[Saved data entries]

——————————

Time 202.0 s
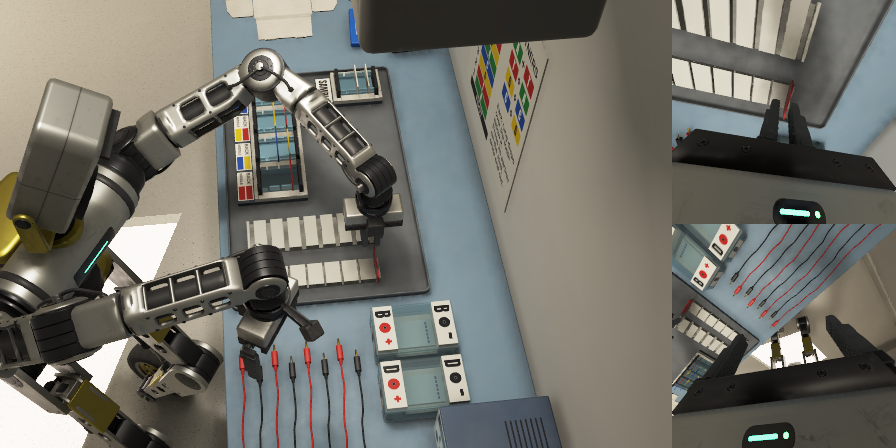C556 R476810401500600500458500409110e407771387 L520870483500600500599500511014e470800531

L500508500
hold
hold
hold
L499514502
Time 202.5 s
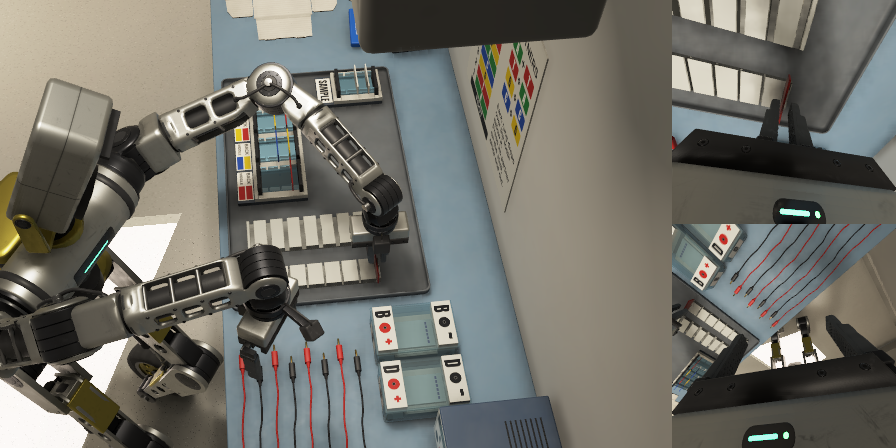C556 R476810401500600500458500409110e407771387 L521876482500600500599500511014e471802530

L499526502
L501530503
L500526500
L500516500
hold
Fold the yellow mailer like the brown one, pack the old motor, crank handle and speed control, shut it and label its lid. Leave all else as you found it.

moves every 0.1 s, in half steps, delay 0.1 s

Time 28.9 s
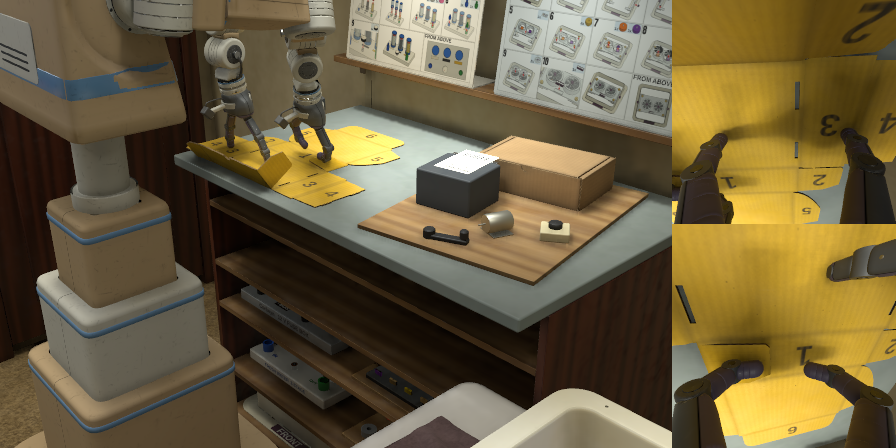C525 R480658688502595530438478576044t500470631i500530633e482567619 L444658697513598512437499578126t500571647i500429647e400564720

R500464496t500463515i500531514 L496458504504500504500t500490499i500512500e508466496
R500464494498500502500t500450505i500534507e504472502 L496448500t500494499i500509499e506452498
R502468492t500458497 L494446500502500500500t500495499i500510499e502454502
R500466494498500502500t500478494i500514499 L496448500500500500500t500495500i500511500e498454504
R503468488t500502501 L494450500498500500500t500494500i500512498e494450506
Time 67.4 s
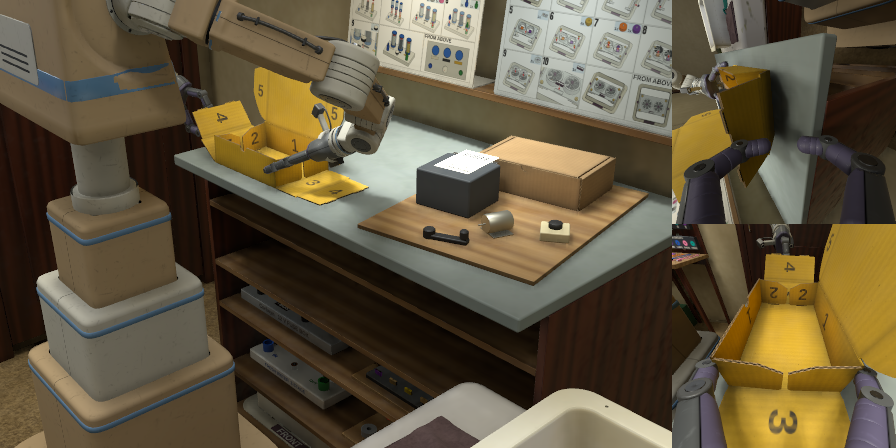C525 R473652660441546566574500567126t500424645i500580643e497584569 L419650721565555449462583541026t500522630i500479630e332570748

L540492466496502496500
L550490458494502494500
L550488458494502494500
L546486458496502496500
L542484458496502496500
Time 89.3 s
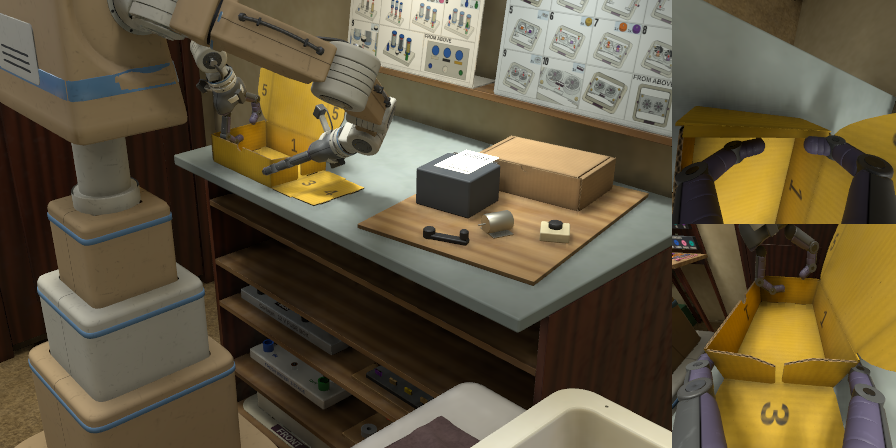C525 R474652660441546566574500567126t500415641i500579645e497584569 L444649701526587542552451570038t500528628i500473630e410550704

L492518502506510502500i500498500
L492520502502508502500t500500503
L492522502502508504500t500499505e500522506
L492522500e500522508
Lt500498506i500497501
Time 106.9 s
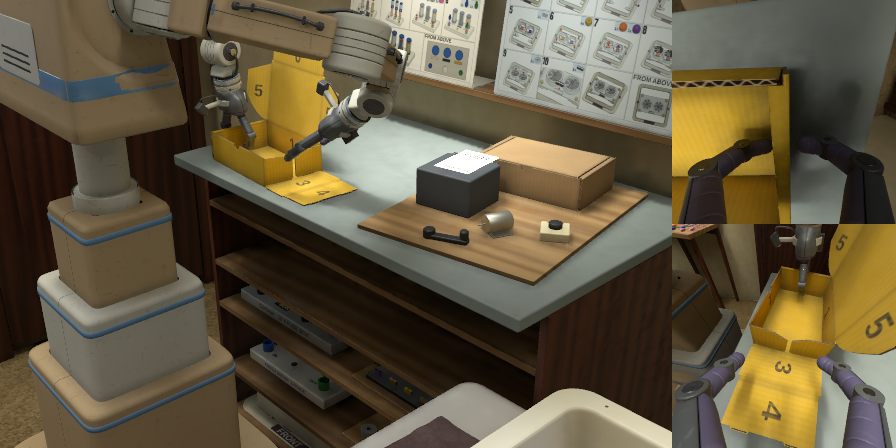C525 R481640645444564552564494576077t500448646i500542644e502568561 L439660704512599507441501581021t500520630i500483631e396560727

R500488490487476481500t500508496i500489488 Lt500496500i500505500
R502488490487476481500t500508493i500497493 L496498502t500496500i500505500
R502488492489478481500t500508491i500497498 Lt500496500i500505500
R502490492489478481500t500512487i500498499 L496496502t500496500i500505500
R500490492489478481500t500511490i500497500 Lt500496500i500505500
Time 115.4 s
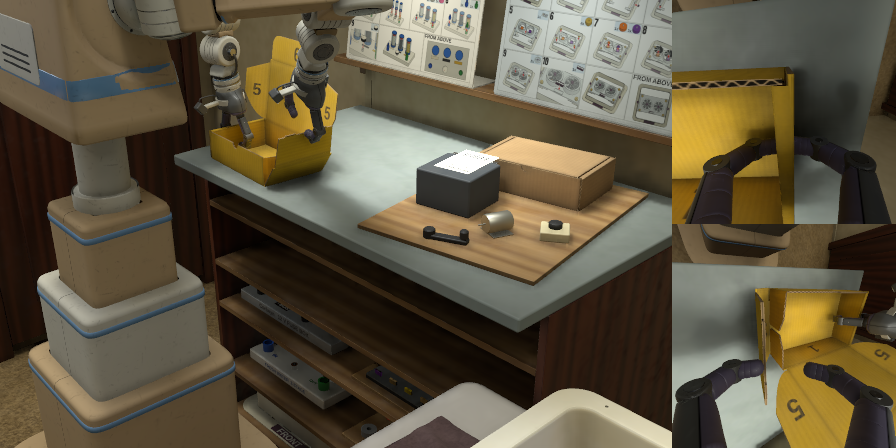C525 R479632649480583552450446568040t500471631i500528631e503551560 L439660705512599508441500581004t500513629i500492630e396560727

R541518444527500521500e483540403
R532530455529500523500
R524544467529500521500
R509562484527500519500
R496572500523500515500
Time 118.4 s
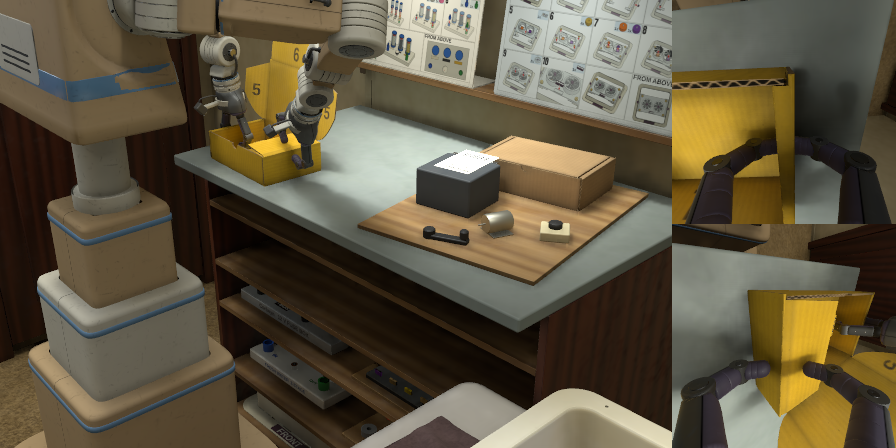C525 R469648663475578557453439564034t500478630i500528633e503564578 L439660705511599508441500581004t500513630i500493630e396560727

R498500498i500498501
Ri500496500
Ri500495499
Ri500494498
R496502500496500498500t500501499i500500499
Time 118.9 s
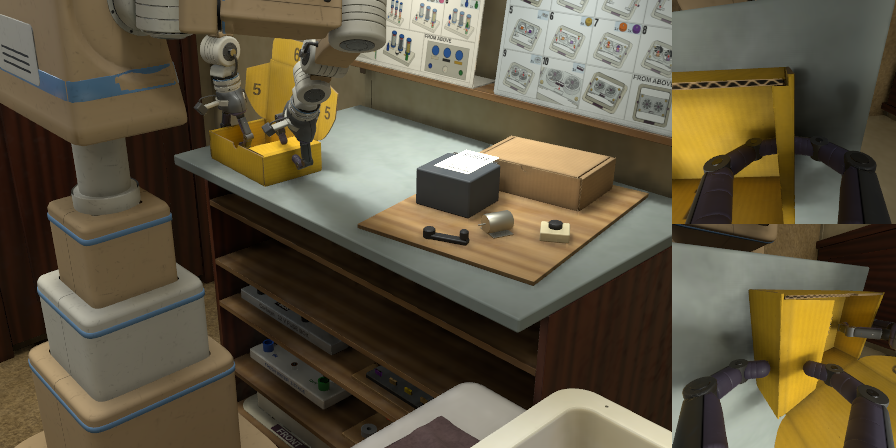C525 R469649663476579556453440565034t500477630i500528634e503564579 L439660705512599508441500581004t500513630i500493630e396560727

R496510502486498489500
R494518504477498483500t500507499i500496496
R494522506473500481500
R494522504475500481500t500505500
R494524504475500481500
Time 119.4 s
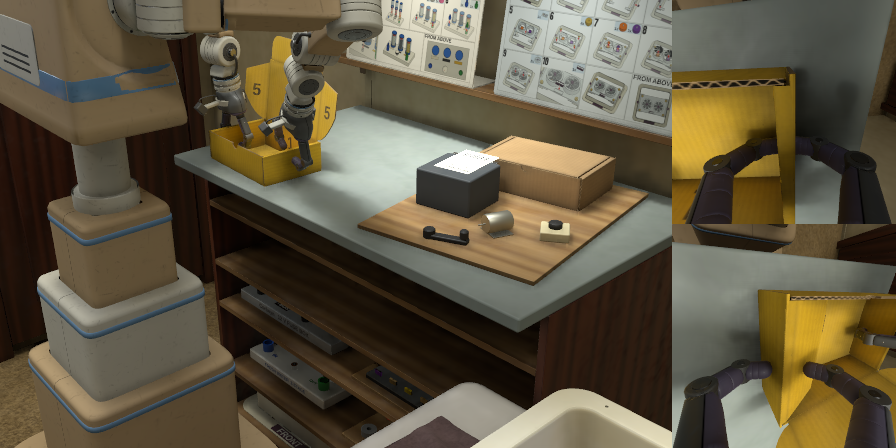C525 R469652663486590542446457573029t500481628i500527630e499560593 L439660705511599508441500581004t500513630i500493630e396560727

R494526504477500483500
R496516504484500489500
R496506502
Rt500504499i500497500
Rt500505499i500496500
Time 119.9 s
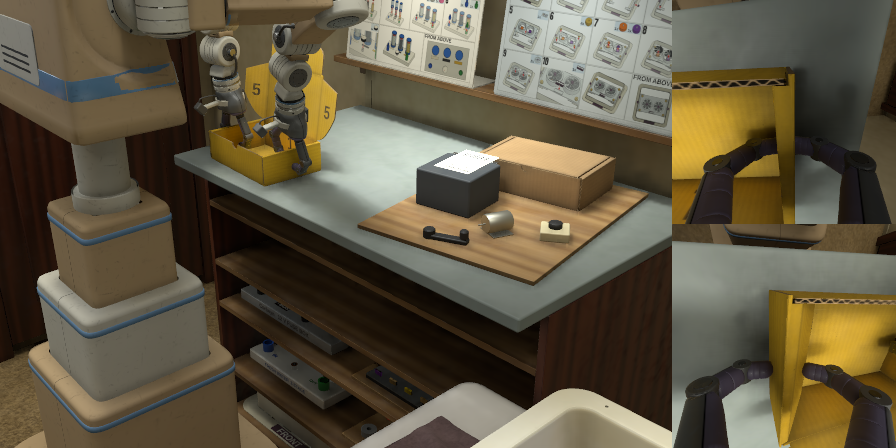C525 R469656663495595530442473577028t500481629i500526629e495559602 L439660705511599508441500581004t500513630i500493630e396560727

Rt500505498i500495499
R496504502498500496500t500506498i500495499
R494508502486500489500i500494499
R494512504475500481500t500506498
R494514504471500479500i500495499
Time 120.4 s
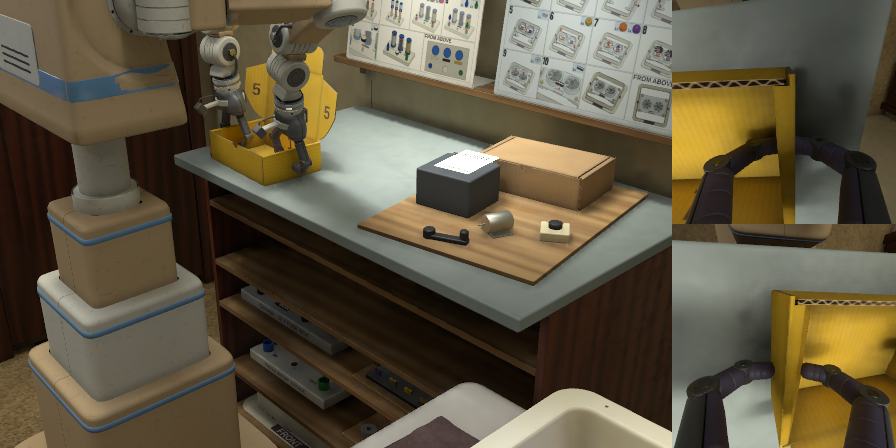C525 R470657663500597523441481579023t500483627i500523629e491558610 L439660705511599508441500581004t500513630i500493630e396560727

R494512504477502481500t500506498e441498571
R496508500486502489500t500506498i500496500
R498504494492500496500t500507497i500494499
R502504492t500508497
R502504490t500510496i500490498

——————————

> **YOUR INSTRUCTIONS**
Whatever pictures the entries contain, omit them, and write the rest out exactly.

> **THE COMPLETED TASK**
Time 202.0 s
C556 R476810401500600500458500409110e407771387 L520870483500600500599500511014e470800531

L500508500
hold
hold
hold
L499514502
Time 202.5 s
C556 R476810401500600500458500409110e407771387 L521876482500600500599500511014e471802530

L499526502
L501530503
L500526500
L500516500
hold
Fold the yellow mailer like the brown one, pack the old motor, crank handle and speed control, shut it and label its lid. Leave all else as you found it.

moves every 0.1 s, in half steps, delay 0.1 s

Time 28.9 s
C525 R480658688502595530438478576044t500470631i500530633e482567619 L444658697513598512437499578126t500571647i500429647e400564720

R500464496t500463515i500531514 L496458504504500504500t500490499i500512500e508466496
R500464494498500502500t500450505i500534507e504472502 L496448500t500494499i500509499e506452498
R502468492t500458497 L494446500502500500500t500495499i500510499e502454502
R500466494498500502500t500478494i500514499 L496448500500500500500t500495500i500511500e498454504
R503468488t500502501 L494450500498500500500t500494500i500512498e494450506
Time 67.4 s
C525 R473652660441546566574500567126t500424645i500580643e497584569 L419650721565555449462583541026t500522630i500479630e332570748

L540492466496502496500
L550490458494502494500
L550488458494502494500
L546486458496502496500
L542484458496502496500
Time 89.3 s
C525 R474652660441546566574500567126t500415641i500579645e497584569 L444649701526587542552451570038t500528628i500473630e410550704

L492518502506510502500i500498500
L492520502502508502500t500500503
L492522502502508504500t500499505e500522506
L492522500e500522508
Lt500498506i500497501
Time 106.9 s
C525 R481640645444564552564494576077t500448646i500542644e502568561 L439660704512599507441501581021t500520630i500483631e396560727

R500488490487476481500t500508496i500489488 Lt500496500i500505500
R502488490487476481500t500508493i500497493 L496498502t500496500i500505500
R502488492489478481500t500508491i500497498 Lt500496500i500505500
R502490492489478481500t500512487i500498499 L496496502t500496500i500505500
R500490492489478481500t500511490i500497500 Lt500496500i500505500
Time 115.4 s
C525 R479632649480583552450446568040t500471631i500528631e503551560 L439660705512599508441500581004t500513629i500492630e396560727

R541518444527500521500e483540403
R532530455529500523500
R524544467529500521500
R509562484527500519500
R496572500523500515500
Time 118.4 s
C525 R469648663475578557453439564034t500478630i500528633e503564578 L439660705511599508441500581004t500513630i500493630e396560727

R498500498i500498501
Ri500496500
Ri500495499
Ri500494498
R496502500496500498500t500501499i500500499
Time 118.9 s
C525 R469649663476579556453440565034t500477630i500528634e503564579 L439660705512599508441500581004t500513630i500493630e396560727

R496510502486498489500
R494518504477498483500t500507499i500496496
R494522506473500481500
R494522504475500481500t500505500
R494524504475500481500
Time 119.4 s
C525 R469652663486590542446457573029t500481628i500527630e499560593 L439660705511599508441500581004t500513630i500493630e396560727

R494526504477500483500
R496516504484500489500
R496506502
Rt500504499i500497500
Rt500505499i500496500
Time 119.9 s
C525 R469656663495595530442473577028t500481629i500526629e495559602 L439660705511599508441500581004t500513630i500493630e396560727

Rt500505498i500495499
R496504502498500496500t500506498i500495499
R494508502486500489500i500494499
R494512504475500481500t500506498
R494514504471500479500i500495499
Time 120.4 s
C525 R470657663500597523441481579023t500483627i500523629e491558610 L439660705511599508441500581004t500513630i500493630e396560727

R494512504477502481500t500506498e441498571
R496508500486502489500t500506498i500496500
R498504494492500496500t500507497i500494499
R502504492t500508497
R502504490t500510496i500490498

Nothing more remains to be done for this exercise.